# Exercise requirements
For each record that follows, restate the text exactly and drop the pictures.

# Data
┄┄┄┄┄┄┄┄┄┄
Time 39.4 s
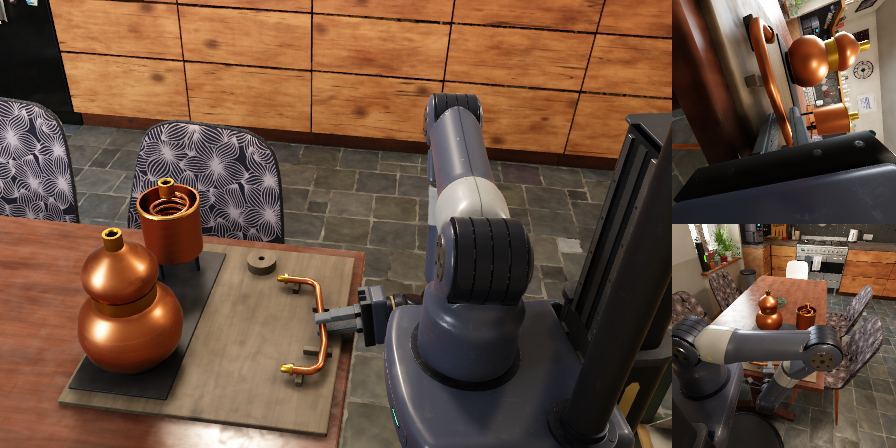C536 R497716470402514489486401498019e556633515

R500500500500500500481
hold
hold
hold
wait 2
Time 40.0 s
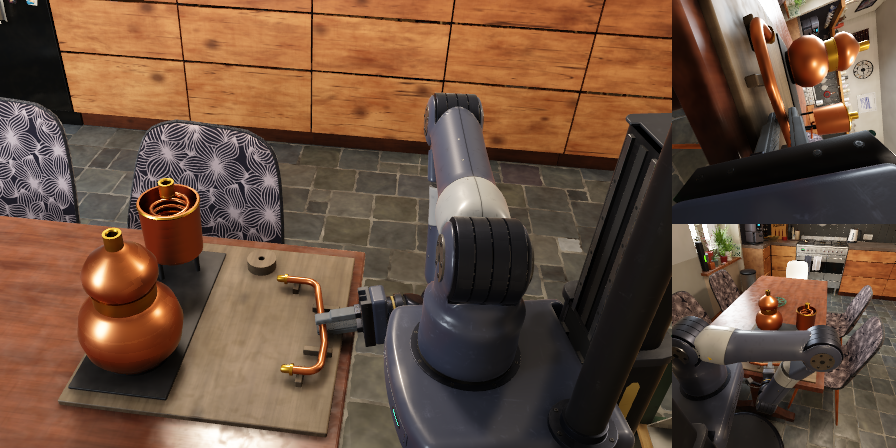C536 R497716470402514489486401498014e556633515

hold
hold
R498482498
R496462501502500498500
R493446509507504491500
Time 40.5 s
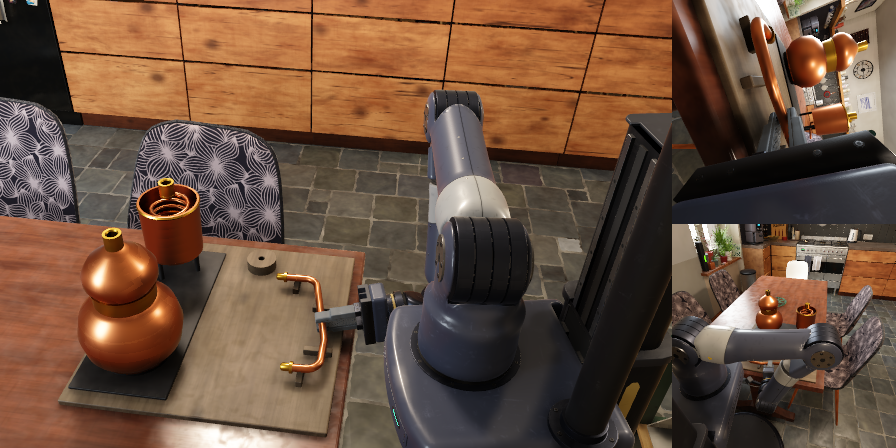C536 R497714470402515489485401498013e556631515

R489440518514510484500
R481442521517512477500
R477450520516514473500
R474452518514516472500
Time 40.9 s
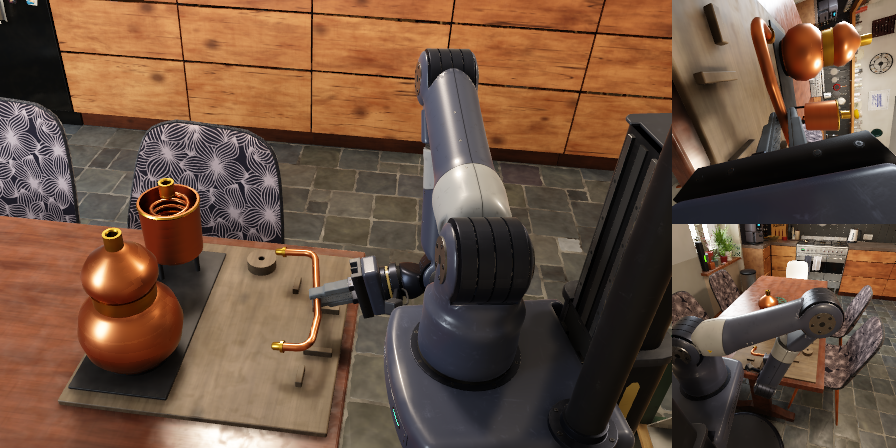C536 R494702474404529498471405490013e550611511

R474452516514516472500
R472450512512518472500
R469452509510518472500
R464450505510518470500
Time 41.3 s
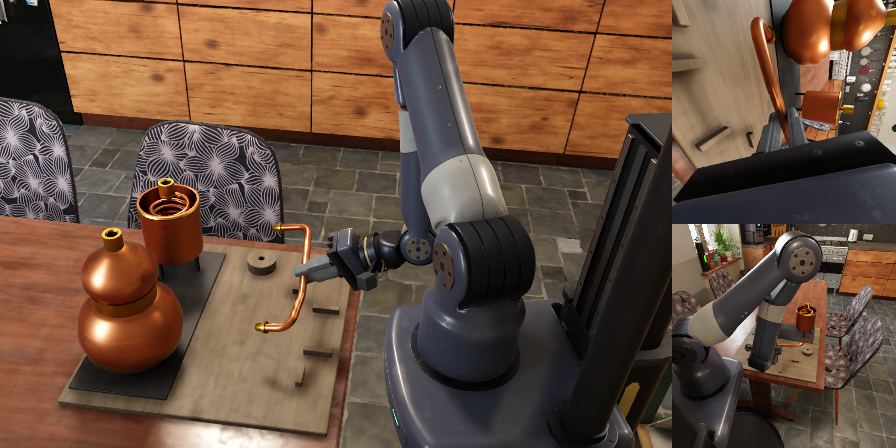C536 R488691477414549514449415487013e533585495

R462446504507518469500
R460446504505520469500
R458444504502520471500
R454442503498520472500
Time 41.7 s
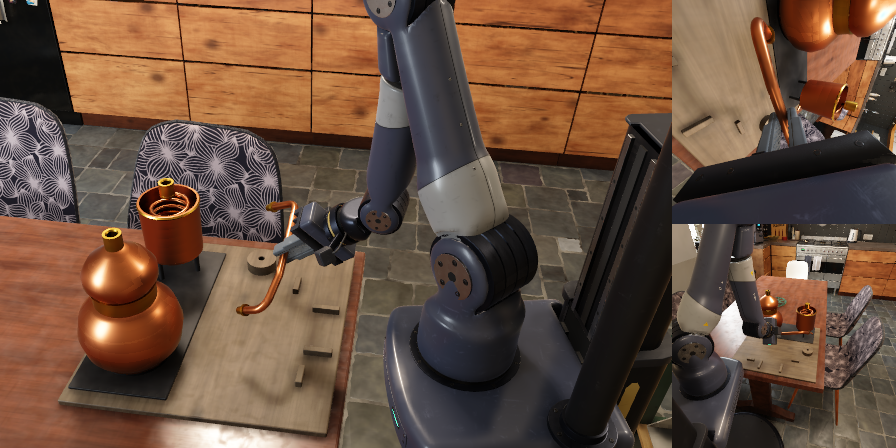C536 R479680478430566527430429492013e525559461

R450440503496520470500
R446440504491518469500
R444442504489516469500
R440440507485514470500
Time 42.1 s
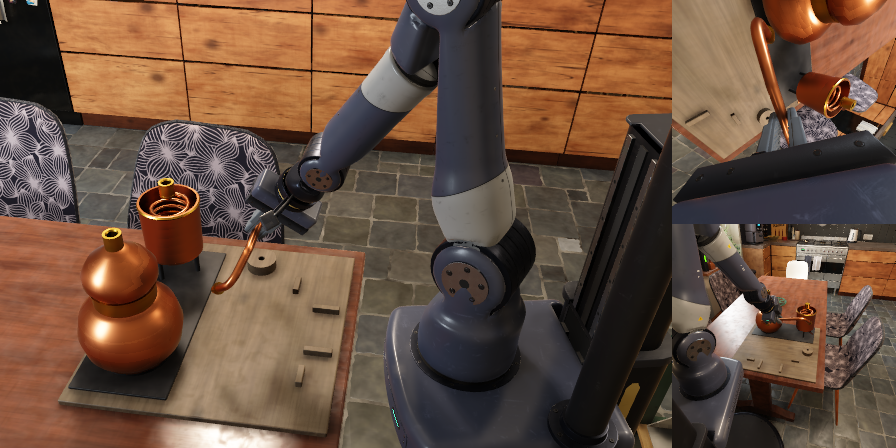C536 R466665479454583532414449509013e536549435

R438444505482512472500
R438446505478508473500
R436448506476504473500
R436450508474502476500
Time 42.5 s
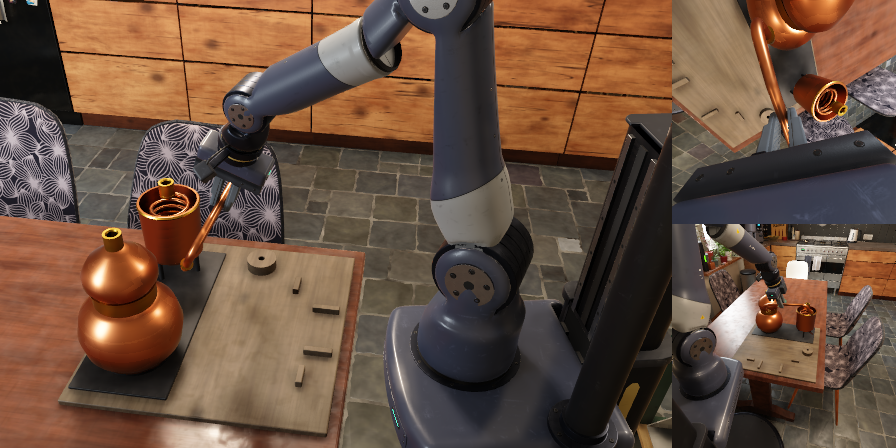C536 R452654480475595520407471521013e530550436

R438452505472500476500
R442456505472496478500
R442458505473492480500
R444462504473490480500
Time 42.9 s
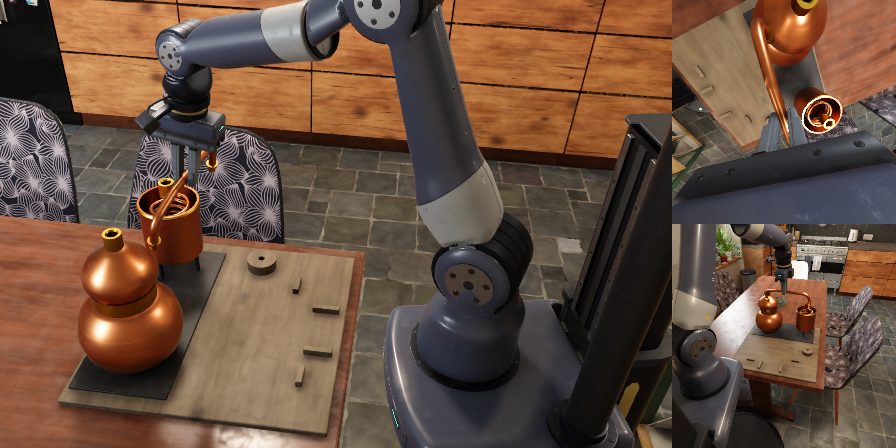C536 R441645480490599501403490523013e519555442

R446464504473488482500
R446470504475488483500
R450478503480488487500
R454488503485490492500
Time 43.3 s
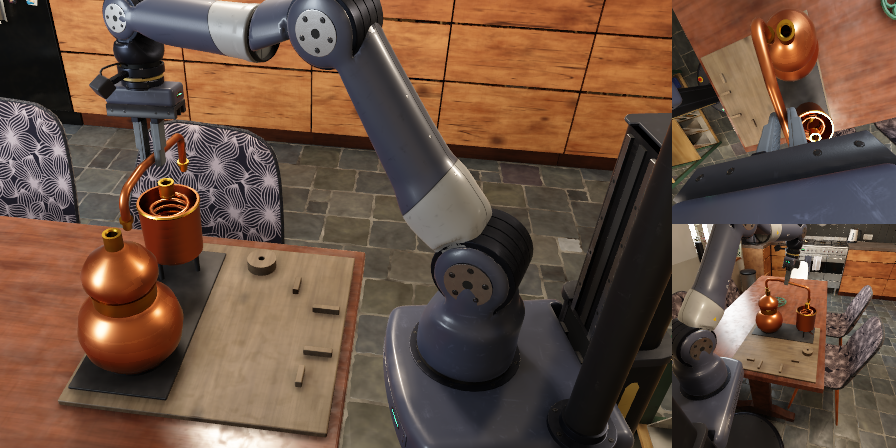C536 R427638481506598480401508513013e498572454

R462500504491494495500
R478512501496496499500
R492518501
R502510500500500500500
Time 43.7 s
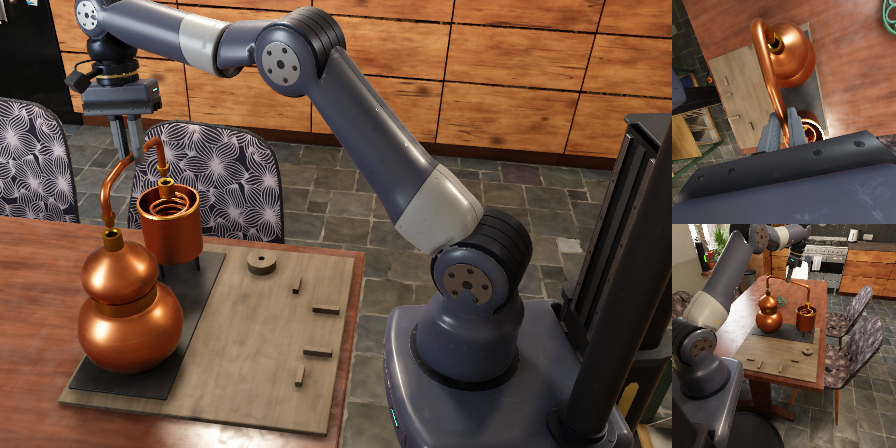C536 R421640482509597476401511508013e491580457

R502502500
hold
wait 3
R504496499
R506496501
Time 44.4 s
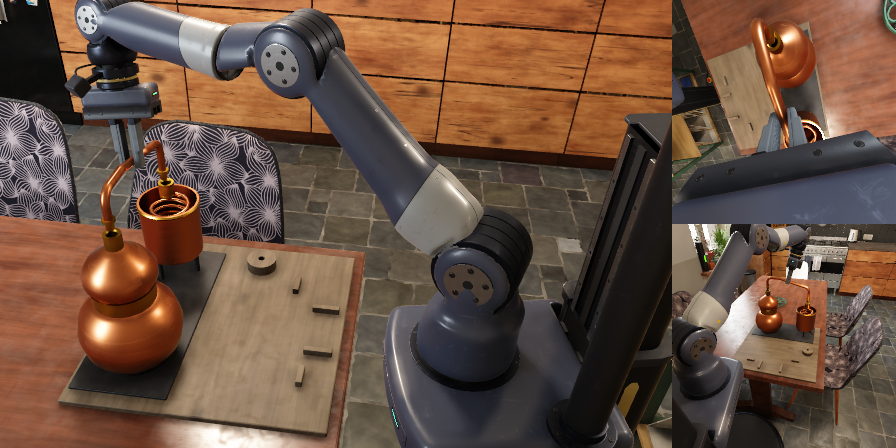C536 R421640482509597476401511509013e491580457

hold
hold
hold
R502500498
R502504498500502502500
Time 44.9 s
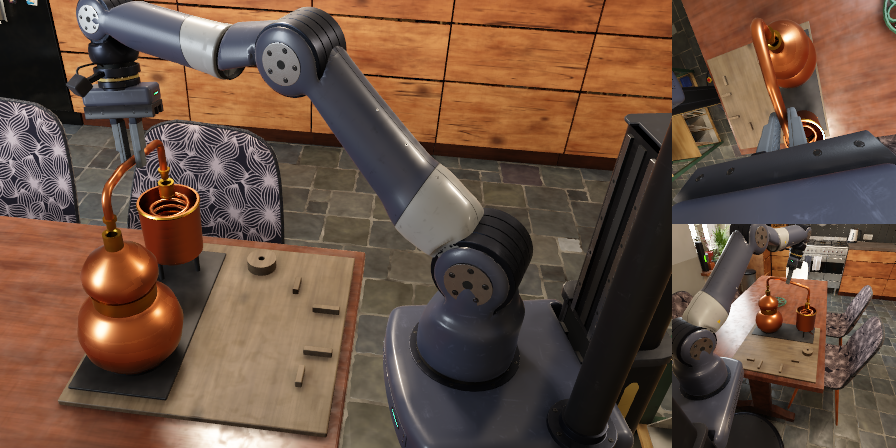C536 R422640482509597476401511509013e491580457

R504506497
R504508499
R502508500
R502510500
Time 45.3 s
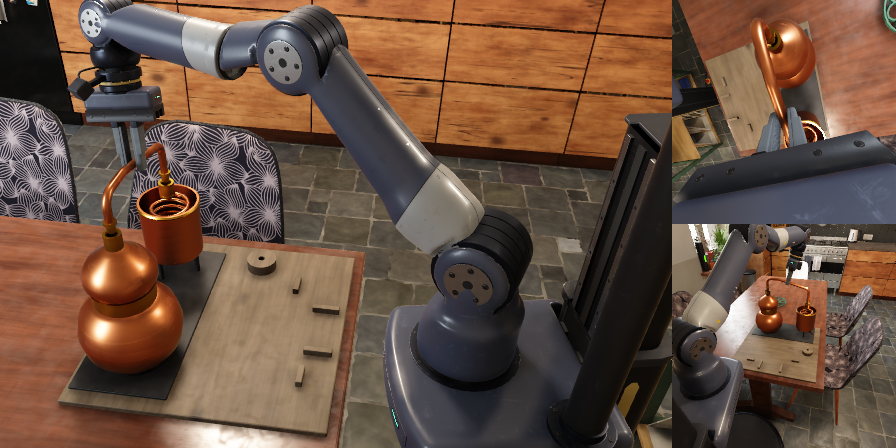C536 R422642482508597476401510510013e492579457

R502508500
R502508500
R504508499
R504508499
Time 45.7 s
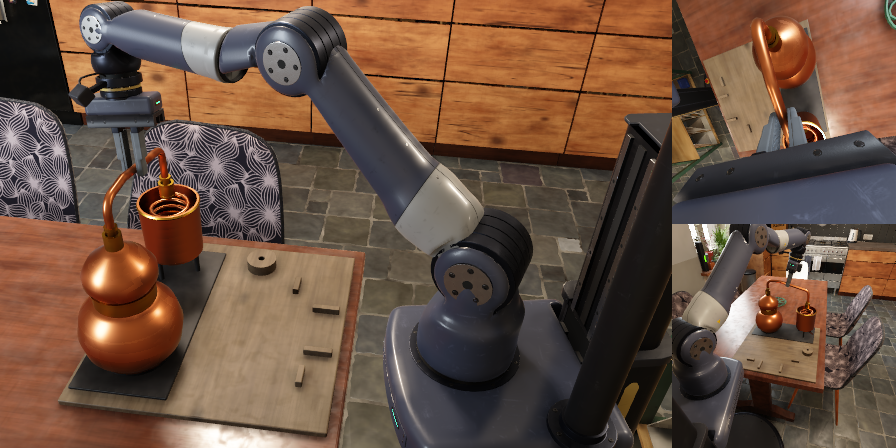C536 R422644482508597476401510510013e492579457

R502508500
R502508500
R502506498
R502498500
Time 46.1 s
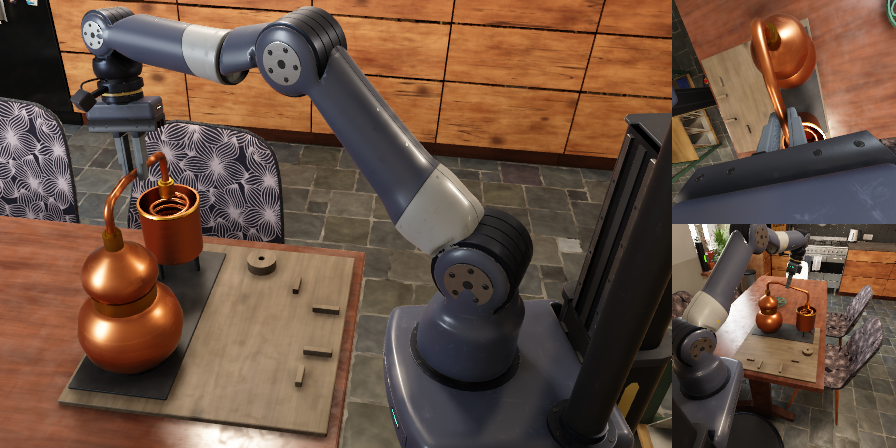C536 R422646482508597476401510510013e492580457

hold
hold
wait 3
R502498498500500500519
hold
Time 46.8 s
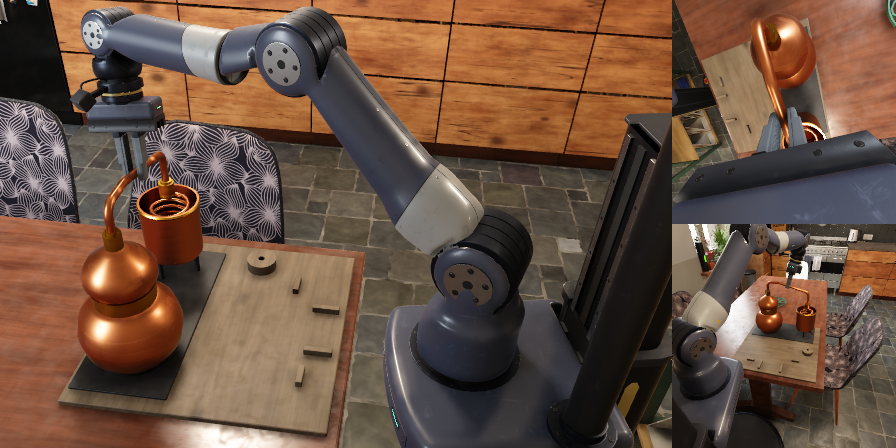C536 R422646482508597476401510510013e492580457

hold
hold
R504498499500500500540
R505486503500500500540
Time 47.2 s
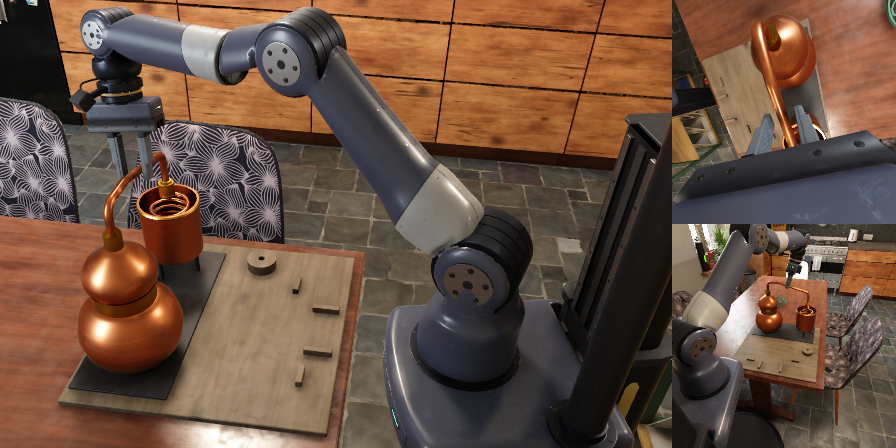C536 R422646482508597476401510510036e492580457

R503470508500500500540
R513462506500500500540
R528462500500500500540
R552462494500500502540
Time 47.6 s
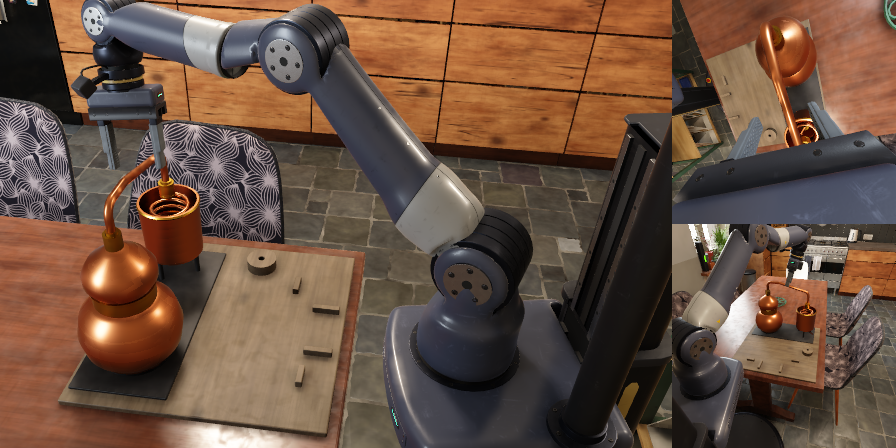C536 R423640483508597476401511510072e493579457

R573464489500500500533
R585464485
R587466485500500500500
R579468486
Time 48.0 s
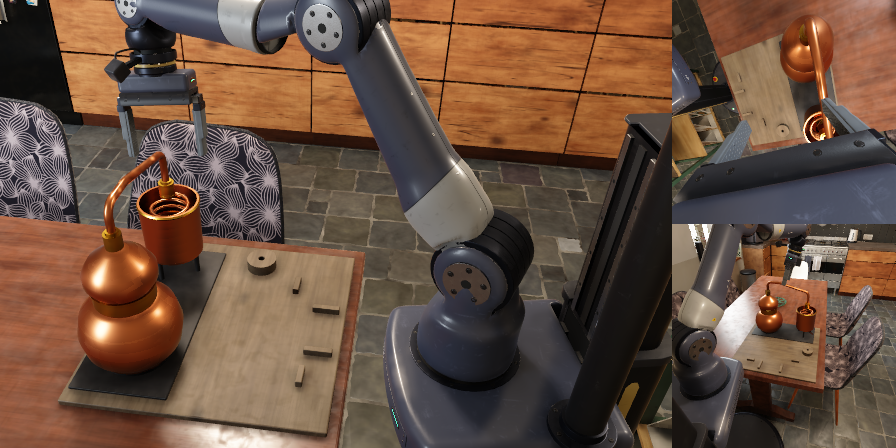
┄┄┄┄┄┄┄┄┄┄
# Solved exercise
Time 39.4 s
C536 R497716470402514489486401498019e556633515

R500500500500500500481
hold
hold
hold
wait 2
Time 40.0 s
C536 R497716470402514489486401498014e556633515

hold
hold
R498482498
R496462501502500498500
R493446509507504491500
Time 40.5 s
C536 R497714470402515489485401498013e556631515

R489440518514510484500
R481442521517512477500
R477450520516514473500
R474452518514516472500
Time 40.9 s
C536 R494702474404529498471405490013e550611511

R474452516514516472500
R472450512512518472500
R469452509510518472500
R464450505510518470500
Time 41.3 s
C536 R488691477414549514449415487013e533585495

R462446504507518469500
R460446504505520469500
R458444504502520471500
R454442503498520472500
Time 41.7 s
C536 R479680478430566527430429492013e525559461

R450440503496520470500
R446440504491518469500
R444442504489516469500
R440440507485514470500
Time 42.1 s
C536 R466665479454583532414449509013e536549435

R438444505482512472500
R438446505478508473500
R436448506476504473500
R436450508474502476500
Time 42.5 s
C536 R452654480475595520407471521013e530550436

R438452505472500476500
R442456505472496478500
R442458505473492480500
R444462504473490480500
Time 42.9 s
C536 R441645480490599501403490523013e519555442

R446464504473488482500
R446470504475488483500
R450478503480488487500
R454488503485490492500
Time 43.3 s
C536 R427638481506598480401508513013e498572454

R462500504491494495500
R478512501496496499500
R492518501
R502510500500500500500
Time 43.7 s
C536 R421640482509597476401511508013e491580457

R502502500
hold
wait 3
R504496499
R506496501
Time 44.4 s
C536 R421640482509597476401511509013e491580457

hold
hold
hold
R502500498
R502504498500502502500
Time 44.9 s
C536 R422640482509597476401511509013e491580457

R504506497
R504508499
R502508500
R502510500
Time 45.3 s
C536 R422642482508597476401510510013e492579457

R502508500
R502508500
R504508499
R504508499
Time 45.7 s
C536 R422644482508597476401510510013e492579457

R502508500
R502508500
R502506498
R502498500
Time 46.1 s
C536 R422646482508597476401510510013e492580457

hold
hold
wait 3
R502498498500500500519
hold
Time 46.8 s
C536 R422646482508597476401510510013e492580457

hold
hold
R504498499500500500540
R505486503500500500540
Time 47.2 s
C536 R422646482508597476401510510036e492580457

R503470508500500500540
R513462506500500500540
R528462500500500500540
R552462494500500502540
Time 47.6 s
C536 R423640483508597476401511510072e493579457

R573464489500500500533
R585464485
R587466485500500500500
R579468486
Time 48.0 s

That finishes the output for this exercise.